Kamis, 16 November 2023

Pertanyaan Drona Kepada Duryodana Dan Yudistira.

Pada zaman dahulu dalam kisah Mahabharata diceritakan ada seorang guru yang sedang bertanya kepada dua orang murudnya yaitu kepada Yudistira dan Duryudana. Guru Drona awalnya bertanya pada Duryodana " bagaimana pendapatmu tentang Raja Drupada ? Tanya Drona. Kemudian Duryidana menjawab "Drupada adalah raja yang tidak becus memerintah kerajaannya. Dan juga dia adalah raja yang tidak terlalu pandai dalam berperang"  Kemudian Drona bertanya pada Yudistira. Pertanyaan yang sama. Yudistira menjawab ""Raja Drupada adalah raja yang dicintai rakyatnya karena beliau adalah seorang raja yang sangat adil dan bijaksana. Guru Drona kemudian tersenyum mendengarkan awaban kedua muridnya. Duryodana yang berhati culas dan penuh iri hati, selalu menilai orang lain dari sisi buruknya. Sedangkan Yudistira yamg berhati lembut dan penuh cinta kasih selalu menilai orang lain tentang kelebihan dari orang tersebut. Makna yang tersirat dari percakapan tersebut dapat kita petik bahwa kita dianjurkan agar selalu berhati hati dalam menilai seseorang. Karena apapun penilaianmu terhadap orang lain menunjukkan hatimu yang sesungguhnya.

Rabu, 13 September 2023

Narayana.

Narayana adalah nama lain dari dewa Wisnu . Beliau digambarkan dalam keadaan tidur yoga di bawah air surgawi yang melambangkan prinsip maskulin dan dikaitkan dengan perannya dalam penciptaan.Ia juga dikenal sebagai Purushottama , dan dianggap sebagai Makhluk Tertinggi dalam Vaishnavisme . Narayana sebagai wujud primordial dalam Weda Sruti maupun Smerti.
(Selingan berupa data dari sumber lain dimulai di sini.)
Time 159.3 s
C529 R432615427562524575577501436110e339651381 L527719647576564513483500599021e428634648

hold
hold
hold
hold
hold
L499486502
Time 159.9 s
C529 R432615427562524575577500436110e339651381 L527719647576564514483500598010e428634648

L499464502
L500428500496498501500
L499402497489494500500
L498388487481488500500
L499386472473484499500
Nama Narayana termuat dalam Mantra Trisandhya bait kedua yang merupakan bagian dari manuscript lontar mantra Catur Weda Sirah bagian Yayur Weda yaitu: Om Nàràyana evedam sarvam yad bhùtam yac ca bhavyam niskalanko nirañjano nirvikalpo niràkhyàtah suddo deva eko Nàràyano na dvitìyo’sti kascit. 
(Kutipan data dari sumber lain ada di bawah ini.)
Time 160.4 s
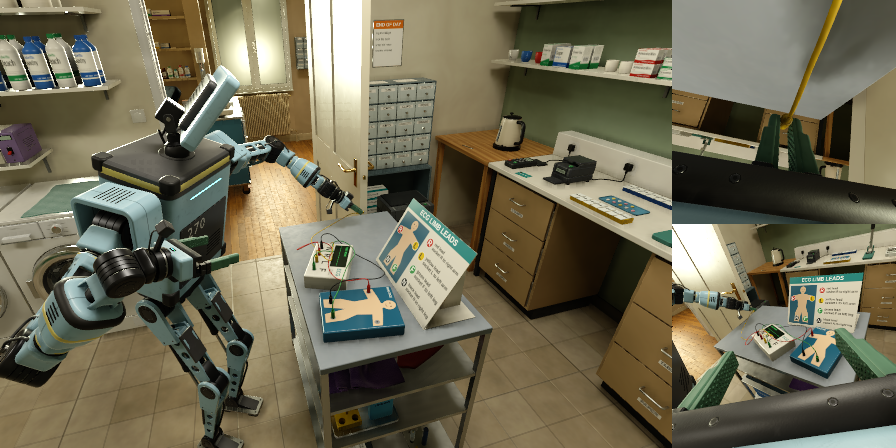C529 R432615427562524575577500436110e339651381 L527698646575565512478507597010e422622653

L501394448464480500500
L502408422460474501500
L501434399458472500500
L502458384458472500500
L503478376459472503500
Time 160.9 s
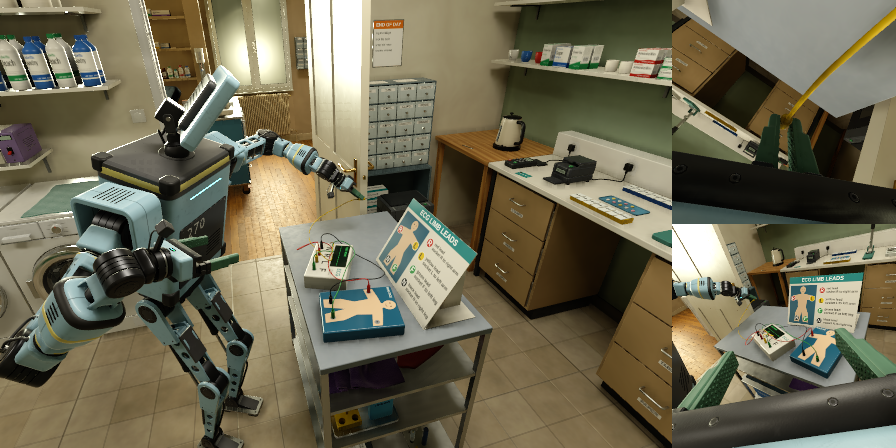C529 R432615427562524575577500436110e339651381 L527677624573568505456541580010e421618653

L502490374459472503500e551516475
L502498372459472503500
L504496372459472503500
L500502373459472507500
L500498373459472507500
Yang artinya "Ya Tuhan, Nàràyana adalah semua ini apa yang telah ada dan apa yang akan ada, bebas dari noda, bebas dari kotoran, bebas dari perubahan tak dapat digambarkan, sucilah  Nàràyana, Ia hanya satu tidak ada yang kedua. Pada bagian Reg Weda juga dijelaskan bahwa Narayana pencipta 12 Aditya(Narayanad Dwa-dasãditya) Sama persis seperti sloka Bhagawad gita 10.21 diantara Aditya aku adalah Wisnu, dan dalam sloka 11.22 dijelaskan para Aditya kagum melihat-ku. Sifat sifat Narayana yang ada dalam bait kedua mantra Trisndhya dijelaskan bebas dari noda, kotoran,perubahan dan tak terungkapkan(Nirakyatah) yang sama maknanya dengan tak terbayangkan(Acintya)
Narayana adalah salah satu nama Tuhan yang tak terungkapkan atau tak terbayangkan, jangan beranggapan bahwa Narayana yang dipuja dalam mantra Trisandhya adalah manusia yang lahir jaman Mahabharata atau manusia yang lahir di Putaparti bernama Satya Narayana Raju.

Ketika seseorang berserah diri kepada Narayana, Beliau dengan penuh belas kasih memutuskan hubungan orang tersebut dari semua Karma sebelumnya (Baik maupun Buruk). Tapi, bukan berarti orang tersebut tidak akan mendapat masalah apapun dalam hidupnya. Setelah menyadari penyerahan dirinya, Narayana mengambil segala tanggung jawab atas dirinya dalam kehidupan ini dan juga setelah kematian. Jika seseorang melakukan perbuatan buruk, Narayana memaafkan perbuatan buruk yang dilakukan tanpa disadari dan memberikan hukuman bagi perbuatan buruk yang dilakukan dengan sengaja. Pada akhirnya, merupakan keputusan Narayana, apakah akan diberikan Moksha (pembebasan) dalam kehidupan ini atau tidak.

Narayana adalah penguasa, pemilik, pengendali dan sandaran segala sesuatu yang ada. Segala manifestasi 'chetana' (hidup) dan 'achetana' (tidak hidup) adalah bagian dari wujud suci-Nya. Sri Maha Lakshmi adalah mata belas kasih dan empati Narayana, yang melaluinya Bhagavan selalu melihat semua jivatma berjuang keras dalam samsara ini dan memikirkan bagaimana membantu mereka menyeberangi lautan kelahiran dan kematian.